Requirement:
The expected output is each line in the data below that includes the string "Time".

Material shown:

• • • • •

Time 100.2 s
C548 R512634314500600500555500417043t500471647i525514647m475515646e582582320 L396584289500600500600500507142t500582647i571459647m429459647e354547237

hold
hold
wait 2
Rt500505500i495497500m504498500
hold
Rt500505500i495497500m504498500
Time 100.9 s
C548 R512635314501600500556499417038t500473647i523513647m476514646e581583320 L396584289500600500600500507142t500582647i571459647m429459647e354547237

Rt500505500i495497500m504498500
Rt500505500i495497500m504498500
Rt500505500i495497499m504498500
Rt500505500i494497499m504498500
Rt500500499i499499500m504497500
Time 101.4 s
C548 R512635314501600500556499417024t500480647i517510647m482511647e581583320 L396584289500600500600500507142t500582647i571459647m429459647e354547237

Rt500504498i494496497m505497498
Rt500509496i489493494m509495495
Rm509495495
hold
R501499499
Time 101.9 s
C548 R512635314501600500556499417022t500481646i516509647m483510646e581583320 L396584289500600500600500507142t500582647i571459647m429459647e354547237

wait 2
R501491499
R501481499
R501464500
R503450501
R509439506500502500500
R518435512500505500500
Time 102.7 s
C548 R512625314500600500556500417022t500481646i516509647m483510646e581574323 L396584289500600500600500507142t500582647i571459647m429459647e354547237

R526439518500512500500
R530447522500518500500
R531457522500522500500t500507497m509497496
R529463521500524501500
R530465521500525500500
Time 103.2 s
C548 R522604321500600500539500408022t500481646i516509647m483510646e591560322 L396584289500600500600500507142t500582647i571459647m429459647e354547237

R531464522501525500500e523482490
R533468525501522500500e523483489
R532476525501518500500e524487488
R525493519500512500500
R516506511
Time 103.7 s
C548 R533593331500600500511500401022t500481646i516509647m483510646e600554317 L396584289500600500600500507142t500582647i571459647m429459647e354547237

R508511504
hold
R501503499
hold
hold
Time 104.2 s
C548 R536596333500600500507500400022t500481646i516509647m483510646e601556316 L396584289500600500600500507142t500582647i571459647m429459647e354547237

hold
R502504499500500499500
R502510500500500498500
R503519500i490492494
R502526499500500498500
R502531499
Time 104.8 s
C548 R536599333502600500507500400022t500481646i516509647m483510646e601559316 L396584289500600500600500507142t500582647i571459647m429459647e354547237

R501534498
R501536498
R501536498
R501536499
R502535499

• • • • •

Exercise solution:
Time 100.2 s
Time 100.9 s
Time 101.4 s
Time 101.9 s
Time 102.7 s
Time 103.2 s
Time 103.7 s
Time 104.2 s
Time 104.8 s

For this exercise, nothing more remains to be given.